2º) A cada unidade autônoma (lote) caberá uma fração ideal das áreas comuns em proporção a ser definida no ato de instituição do Condomínio. Isso significa que as ruas, as praças e as demais áreas de uso comum não são transferidas à propriedade do Município, elas continuam sendo propriedade privada, pertencentes aos titulares dos lotes de acordo com a respectiva fração ideal.
Aqui se apresenta, portanto, uma das grandes diferenças do Condomínio de Lotes para o Loteamento de acesso controlado. No loteamento de acesso controlado, como anteriormente falado, é obrigatório o empreendedor transferir para o domínio do Município 35% (trinta e cinco por cento) da área do empreendimento, correspondente às vias de circulação, equipamentos públicos e espaços livres de uso público. O que não ocorre, portanto, no condomínio de lotes.
3º) A responsabilidade pelas despesas de manutenção internas do Condomínio será dos condôminos, não recaindo sobre o Município qualquer tipo de obrigação.
4º) A edificação a ser erguida por cada condômino deverá respeitar as regras da Convenção de Condomínio e das normas de ordem pública.

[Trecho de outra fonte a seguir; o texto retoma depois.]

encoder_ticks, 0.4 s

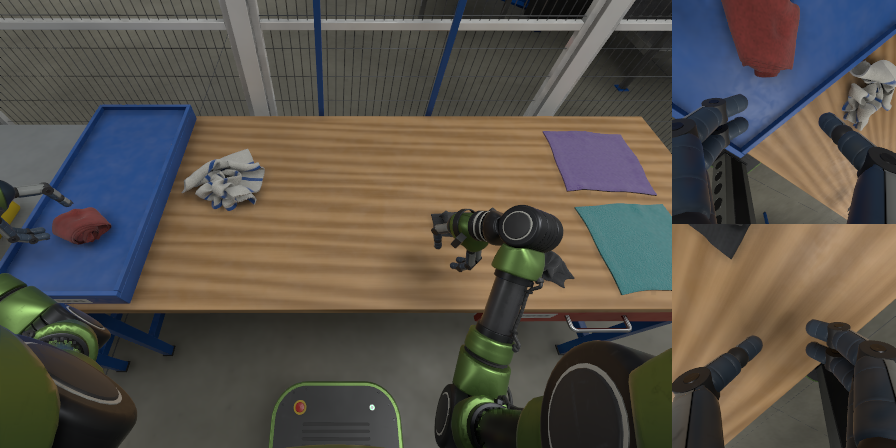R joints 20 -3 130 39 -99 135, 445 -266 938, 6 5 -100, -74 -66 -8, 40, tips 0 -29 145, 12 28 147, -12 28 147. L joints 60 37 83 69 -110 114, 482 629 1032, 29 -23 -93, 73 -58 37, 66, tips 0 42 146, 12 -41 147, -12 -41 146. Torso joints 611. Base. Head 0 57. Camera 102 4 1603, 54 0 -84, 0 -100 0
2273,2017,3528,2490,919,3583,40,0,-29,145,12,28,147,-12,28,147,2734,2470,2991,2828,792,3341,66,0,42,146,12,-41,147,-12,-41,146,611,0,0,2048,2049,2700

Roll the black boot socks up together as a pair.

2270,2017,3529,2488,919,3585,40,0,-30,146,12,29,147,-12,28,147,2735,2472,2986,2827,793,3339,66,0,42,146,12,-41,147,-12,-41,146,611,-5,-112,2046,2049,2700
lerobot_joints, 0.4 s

5º) O artigo 1.358-A, §1º, do Código Civil traça balizas abertas para o cálculo da fração ideal de cada condômino. Seguiu critério similar aos dos artigos 1.331, §3º, e 1.332 do Código Civil, abrindo espaço para a autonomia privada administrativa por ocasião da instituição do condomínio.
6º) Somente serão abertas matrículas para as unidades autônomas (lotes) no momento da instituição condominial. É aí que as unidades ganham existência registral e passam a receber registros e averbações.
7º) A alienação das unidades (lotes) pode se dar em duas hipóteses:
a) Estando o Condomínio de Lotes inteiramente pronto, o empreendedor providenciará o termo de entrega integral das obras certificado pela Prefeitura Municipal como requisito formal do registro da instituição do condomínio. Nessa hipótese, dispensável a prévia incorporação imobiliária.
b) Poderá o empreendedor alienar os lotes do Condomínio a ser implantado, ou durante a implantação, mediante negócio de incorporação imobiliária, na forma da Lei nº 4.591/1964. Nessa hipótese, não poderá repassar aos adquirentes a responsabilidade pela realização das obras de infraestrutura. O custo das obras será sempre repassado, pois embutido no preço dos lotes, mas não a responsabilidade pela sua implantação. A responsabilidade objetiva pela implantação das obras, consistentes de obrigação de fazer, é do incorporador.
IV – CONCLUSÃO:
O que antes era discutido pela doutrina e jurisprudência, agora o novo artigo 1.358-A do Código Civil passa a permitir expressamente a criação de um condomínio que será composto por lotes, os quais estarão necessariamente vinculados a uma fração ideal das áreas comuns em proporção a ser definida no ato de instituição.
Isso significa que, nesse arranjo espacial, as ruas, as praças e as demais áreas de uso comum não são transferidas à propriedade do Município, mas continuam sendo propriedade privada, pertencentes aos titulares dos lotes de acordo com a respectiva fração ideal.
Esse novo formato que é o condomínio de lotes pode cumprir um papel positivo no desenvolvimento urbano brasileiro, oferecendo uma alternativa viável e eficiente de gestão de bens e serviços urbanos essenciais para a segurança, a salubridade e o conforto do espaço urbano.